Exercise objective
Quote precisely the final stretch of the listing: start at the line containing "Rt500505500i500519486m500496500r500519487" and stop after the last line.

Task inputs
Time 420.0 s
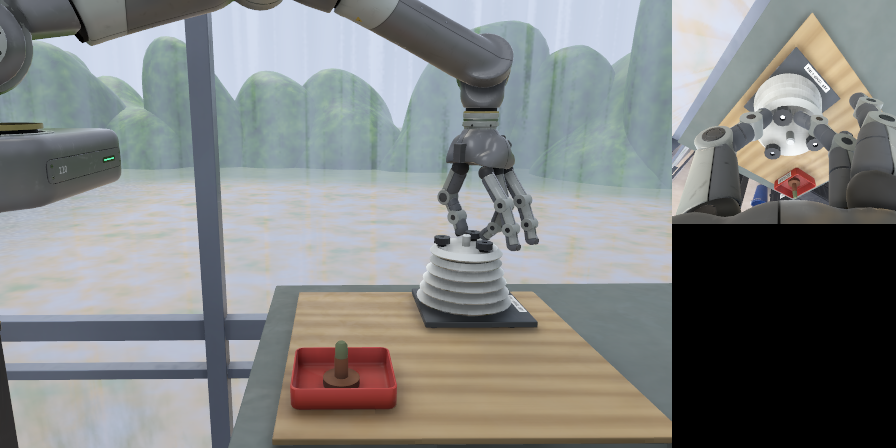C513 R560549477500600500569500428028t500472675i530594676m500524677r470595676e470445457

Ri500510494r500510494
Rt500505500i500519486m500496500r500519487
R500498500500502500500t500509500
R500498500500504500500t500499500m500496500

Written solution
Rt500505500i500519486m500496500r500519487
R500498500500502500500t500509500
R500498500500504500500t500499500m500496500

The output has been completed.